Mit den Ergebnissen konfrontiert, heißt es von Kaufland: "Die Frische und Qualität unserer Produkte haben für uns kompromisslose Priorität, hier dulden wir keine Abweichungen. Unsere Mitarbeiter werden hierzu regelmäßig geschult. In allen Bereichen haben wir definierte Prozesse zum korrekten Umgang mit Lebensmitteln, deren Einhaltung durch Kontrollsysteme dokumentiert, überwacht wird. Die von Ihnen bemängelten Kühlmöbel sind zum überwiegenden Teil noch Altgeräte, die im Rahmen umfangreicher Investitionen nach und nach ausgetauscht werden.
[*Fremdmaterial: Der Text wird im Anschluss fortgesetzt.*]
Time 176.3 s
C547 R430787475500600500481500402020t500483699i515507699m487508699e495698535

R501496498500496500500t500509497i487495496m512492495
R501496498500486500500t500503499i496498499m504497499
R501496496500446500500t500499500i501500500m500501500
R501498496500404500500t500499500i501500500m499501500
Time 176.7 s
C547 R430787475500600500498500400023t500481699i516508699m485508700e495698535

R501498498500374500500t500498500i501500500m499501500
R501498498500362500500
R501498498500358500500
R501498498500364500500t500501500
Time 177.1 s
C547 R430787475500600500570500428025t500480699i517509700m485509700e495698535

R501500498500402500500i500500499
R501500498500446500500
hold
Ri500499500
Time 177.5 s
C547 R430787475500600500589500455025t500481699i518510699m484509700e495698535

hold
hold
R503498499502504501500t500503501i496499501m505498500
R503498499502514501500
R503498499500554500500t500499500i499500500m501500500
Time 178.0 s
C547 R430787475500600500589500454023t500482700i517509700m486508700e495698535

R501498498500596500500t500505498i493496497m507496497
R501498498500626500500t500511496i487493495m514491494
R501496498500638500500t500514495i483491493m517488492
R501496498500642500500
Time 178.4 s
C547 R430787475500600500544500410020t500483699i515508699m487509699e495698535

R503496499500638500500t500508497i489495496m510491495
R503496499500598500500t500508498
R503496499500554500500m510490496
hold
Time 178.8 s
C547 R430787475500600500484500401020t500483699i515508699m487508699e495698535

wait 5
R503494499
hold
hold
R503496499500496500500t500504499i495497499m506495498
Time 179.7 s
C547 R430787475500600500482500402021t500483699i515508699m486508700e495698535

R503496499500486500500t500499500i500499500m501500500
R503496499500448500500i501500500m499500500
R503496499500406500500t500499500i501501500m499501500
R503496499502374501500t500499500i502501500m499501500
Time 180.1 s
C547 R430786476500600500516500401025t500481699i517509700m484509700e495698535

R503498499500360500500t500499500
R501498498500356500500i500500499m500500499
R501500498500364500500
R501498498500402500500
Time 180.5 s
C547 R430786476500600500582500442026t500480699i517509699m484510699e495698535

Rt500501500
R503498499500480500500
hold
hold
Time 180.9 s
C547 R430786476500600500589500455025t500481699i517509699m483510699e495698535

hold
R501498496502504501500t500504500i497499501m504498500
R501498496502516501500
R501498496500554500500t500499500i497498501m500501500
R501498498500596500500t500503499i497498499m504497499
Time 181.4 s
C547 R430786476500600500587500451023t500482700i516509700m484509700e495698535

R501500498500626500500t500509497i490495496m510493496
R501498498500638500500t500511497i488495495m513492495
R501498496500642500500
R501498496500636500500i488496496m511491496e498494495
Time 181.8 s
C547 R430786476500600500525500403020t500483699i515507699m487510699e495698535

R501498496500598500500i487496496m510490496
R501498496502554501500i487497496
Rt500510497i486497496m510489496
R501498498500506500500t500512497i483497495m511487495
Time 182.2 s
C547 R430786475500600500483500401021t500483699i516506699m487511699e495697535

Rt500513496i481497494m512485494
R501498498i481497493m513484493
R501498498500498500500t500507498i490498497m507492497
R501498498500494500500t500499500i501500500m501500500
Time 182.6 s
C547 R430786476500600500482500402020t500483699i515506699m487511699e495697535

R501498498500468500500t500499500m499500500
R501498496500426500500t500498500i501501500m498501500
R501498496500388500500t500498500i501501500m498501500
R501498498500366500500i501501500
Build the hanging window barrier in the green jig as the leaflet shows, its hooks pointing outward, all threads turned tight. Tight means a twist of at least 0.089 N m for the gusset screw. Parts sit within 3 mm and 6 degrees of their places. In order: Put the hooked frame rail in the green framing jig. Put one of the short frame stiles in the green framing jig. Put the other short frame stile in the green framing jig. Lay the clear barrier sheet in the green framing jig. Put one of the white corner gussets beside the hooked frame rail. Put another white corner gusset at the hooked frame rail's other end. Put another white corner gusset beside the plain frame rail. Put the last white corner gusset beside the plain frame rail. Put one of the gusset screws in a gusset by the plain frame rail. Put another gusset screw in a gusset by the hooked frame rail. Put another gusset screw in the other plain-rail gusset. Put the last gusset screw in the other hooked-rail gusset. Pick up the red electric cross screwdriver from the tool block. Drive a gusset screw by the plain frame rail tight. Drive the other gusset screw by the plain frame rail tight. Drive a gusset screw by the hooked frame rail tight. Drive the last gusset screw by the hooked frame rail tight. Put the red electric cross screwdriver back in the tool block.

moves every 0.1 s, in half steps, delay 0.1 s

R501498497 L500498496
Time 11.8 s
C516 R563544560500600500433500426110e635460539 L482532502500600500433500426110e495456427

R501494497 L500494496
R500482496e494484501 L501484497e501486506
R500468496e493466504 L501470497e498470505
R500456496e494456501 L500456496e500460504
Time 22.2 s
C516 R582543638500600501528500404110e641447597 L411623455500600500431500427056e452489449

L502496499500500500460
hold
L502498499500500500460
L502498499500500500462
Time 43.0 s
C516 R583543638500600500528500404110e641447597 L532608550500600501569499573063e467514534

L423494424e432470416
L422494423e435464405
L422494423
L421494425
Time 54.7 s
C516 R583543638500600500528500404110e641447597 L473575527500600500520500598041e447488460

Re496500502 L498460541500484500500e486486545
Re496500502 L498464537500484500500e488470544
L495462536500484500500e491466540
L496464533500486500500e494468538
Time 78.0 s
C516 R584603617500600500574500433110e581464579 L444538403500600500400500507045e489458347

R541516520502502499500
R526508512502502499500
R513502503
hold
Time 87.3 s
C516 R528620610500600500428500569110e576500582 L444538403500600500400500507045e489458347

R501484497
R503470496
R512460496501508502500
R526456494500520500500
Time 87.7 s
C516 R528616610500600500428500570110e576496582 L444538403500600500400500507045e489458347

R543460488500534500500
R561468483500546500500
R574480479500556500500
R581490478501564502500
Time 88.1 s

Beschlagene Scheiben sowie austretendes Kondenswasser haben keine Auswirkungen auf die Funktion der Geräte. Das stellen wir durch täglich protokollierte Temperaturkontrollen in allen Filialen sicher. Ergänzend zu laufenden und anlassbezogenen Reinigungen lassen wir unsere Kühlmöbel zwei Mal im Jahr umfangreich warten."